Movement execution defines a distinct neural state in dyskinesia and enhances decoding

Parkinson patients suffer from levodopa-induced dyskinesia, which occur adversely to chronic dopaminergic treatment. These abnormal involuntary movements can only partly be actively suppressed and affect quality of life. A lowered motor inhibition during hyperdopaminergic states, associated with structural and plasticity changes in the cortico-basal-ganglia motor network, is hypothesized to enable dyskinesia. Oscillatory cortico-subthalamic patterns associated with dyskinesia are proposed as adaptive neuromodulation biomarkers, but their dependence on behavioral states such as dyskinetic movement presence or suppression remains unknown.

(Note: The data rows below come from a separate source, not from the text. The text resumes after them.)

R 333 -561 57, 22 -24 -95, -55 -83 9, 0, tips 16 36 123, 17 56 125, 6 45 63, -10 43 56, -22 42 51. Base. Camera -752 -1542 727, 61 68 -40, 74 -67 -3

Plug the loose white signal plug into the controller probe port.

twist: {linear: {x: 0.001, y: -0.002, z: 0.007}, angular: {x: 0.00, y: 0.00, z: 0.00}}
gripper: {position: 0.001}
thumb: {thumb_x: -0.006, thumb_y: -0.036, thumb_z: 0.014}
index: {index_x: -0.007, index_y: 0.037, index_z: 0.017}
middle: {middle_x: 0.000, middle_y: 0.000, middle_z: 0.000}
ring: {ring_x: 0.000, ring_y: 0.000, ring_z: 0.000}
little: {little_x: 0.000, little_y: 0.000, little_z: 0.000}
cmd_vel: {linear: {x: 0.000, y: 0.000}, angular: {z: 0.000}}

We studied cortico-subthalamic oscillations in 22 Parkinson’s patients during dyskinesia-evoking protocols. We clinically differentiated between non-dyskinetic and dyskinetic periods, and defined movement presence with kinematics, leading to four behavioral states containing rest, voluntary movements, movement suppression during dyskinesia, and dyskinetic movements.

Elevated subthalamic theta-activity and attenuated beta-activity was found during both dyskinetic movement suppression and execution, while cortico-subthalamic gamma-activity only increased during dyskinetic movement execution. Subthalamic spectral changes significantly predicted dyskinesia presence, and movement presence significantly affected the predictive performance. A movement-aware classifier enhanced dyskinesia detection based on movement-depending biomarkers containing cortical oscillations and gamma-bands.

We propose movement execution during dyskinesia to be a distinct behavioral and neural microstate within a dopamine-depending dyskinetic macrostate, that can enhance dyskinesia classification for adaptive neuromodulation.